In some example embodiments, the memory cell layer 110 may include a VCT-type DRAM device, which includes a bit line, a channel pattern, and a word line. Here, the channel pattern may be formed of or include at least one of single-crystalline silicon, poly-crystalline silicon, oxide semiconductor materials (e.g., InxGayZnzO, InxGaySizO, InxSnyZnzO, InxZnyO, ZnxO, ZnxSnyO, ZnxOyN, ZrxZnySnzO, SnxO, HfxInyZnzO, GaxZnySnzO, AlxZnySnzO, YbxGayZnzO, or InxGayO), two-dimensional materials (e.g., graphene), or a transition metal dichalcogenide (TMD) including a transition metal element (e.g., Mo, W, V, Nb, Ta, or Ti) and a chalcogen element (S, Se, or Te).

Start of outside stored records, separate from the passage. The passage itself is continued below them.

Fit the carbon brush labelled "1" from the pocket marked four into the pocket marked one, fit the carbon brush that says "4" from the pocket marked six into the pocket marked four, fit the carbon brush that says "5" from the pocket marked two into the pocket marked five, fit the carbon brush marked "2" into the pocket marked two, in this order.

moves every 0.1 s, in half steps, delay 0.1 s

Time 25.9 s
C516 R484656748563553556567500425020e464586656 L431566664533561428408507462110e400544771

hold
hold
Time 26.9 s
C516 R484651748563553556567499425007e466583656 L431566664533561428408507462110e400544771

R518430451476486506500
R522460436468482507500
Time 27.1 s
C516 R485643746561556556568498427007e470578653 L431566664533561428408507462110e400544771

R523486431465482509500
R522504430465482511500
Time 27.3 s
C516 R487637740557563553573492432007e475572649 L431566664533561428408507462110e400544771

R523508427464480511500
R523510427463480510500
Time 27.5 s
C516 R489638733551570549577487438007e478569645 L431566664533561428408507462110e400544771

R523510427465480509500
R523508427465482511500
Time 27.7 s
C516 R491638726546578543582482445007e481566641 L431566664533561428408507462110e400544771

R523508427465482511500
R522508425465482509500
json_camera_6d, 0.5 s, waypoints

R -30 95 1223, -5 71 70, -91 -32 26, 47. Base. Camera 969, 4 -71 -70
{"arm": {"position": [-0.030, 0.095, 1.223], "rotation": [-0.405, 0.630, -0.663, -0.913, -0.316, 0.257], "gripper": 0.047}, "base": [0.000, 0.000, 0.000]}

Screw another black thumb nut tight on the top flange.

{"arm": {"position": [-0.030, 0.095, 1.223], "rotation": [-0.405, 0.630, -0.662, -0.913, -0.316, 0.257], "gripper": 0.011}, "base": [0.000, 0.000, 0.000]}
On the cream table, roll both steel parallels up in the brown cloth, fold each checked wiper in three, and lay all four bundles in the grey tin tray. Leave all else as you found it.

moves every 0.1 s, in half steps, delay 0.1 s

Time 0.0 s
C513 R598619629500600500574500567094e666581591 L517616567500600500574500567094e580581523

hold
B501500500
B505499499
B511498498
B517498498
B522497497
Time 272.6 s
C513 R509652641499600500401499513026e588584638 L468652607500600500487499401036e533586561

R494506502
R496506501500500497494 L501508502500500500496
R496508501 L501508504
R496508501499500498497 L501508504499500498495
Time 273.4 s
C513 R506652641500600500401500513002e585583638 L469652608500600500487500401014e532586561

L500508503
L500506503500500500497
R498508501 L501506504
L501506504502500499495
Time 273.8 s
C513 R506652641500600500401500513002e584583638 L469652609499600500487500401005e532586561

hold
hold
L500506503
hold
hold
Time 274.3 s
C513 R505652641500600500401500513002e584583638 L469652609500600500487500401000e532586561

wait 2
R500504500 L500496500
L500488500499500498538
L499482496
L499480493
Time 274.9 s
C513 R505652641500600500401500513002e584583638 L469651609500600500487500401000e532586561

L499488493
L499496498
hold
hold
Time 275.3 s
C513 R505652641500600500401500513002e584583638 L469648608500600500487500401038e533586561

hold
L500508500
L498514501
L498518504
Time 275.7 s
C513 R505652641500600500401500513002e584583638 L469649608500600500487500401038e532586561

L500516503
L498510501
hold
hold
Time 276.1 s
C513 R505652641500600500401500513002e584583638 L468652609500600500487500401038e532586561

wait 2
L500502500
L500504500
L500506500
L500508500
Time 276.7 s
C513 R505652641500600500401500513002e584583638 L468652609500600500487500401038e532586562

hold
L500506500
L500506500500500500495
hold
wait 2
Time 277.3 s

The memory cell layer 110 may further include a capacitor CAP. The capacitor CAP may be provided on the second interlayer insulating pattern ILD. The capacitor CAP may include a bottom electrode BE, a dielectric layer DI, a top electrode TE, and an additional electrode AE.
Referring to
Although not shown, supporting patterns (not shown) may be provided between the bottom electrodes BE, which are adjacent to each other. The supporting patterns may connect the adjacent ones of the bottom electrodes BE to each other, and thus, the adjacent ones of the bottom electrodes BE may be supported by the supporting patterns. In an example embodiment, the supporting patterns may not be provided.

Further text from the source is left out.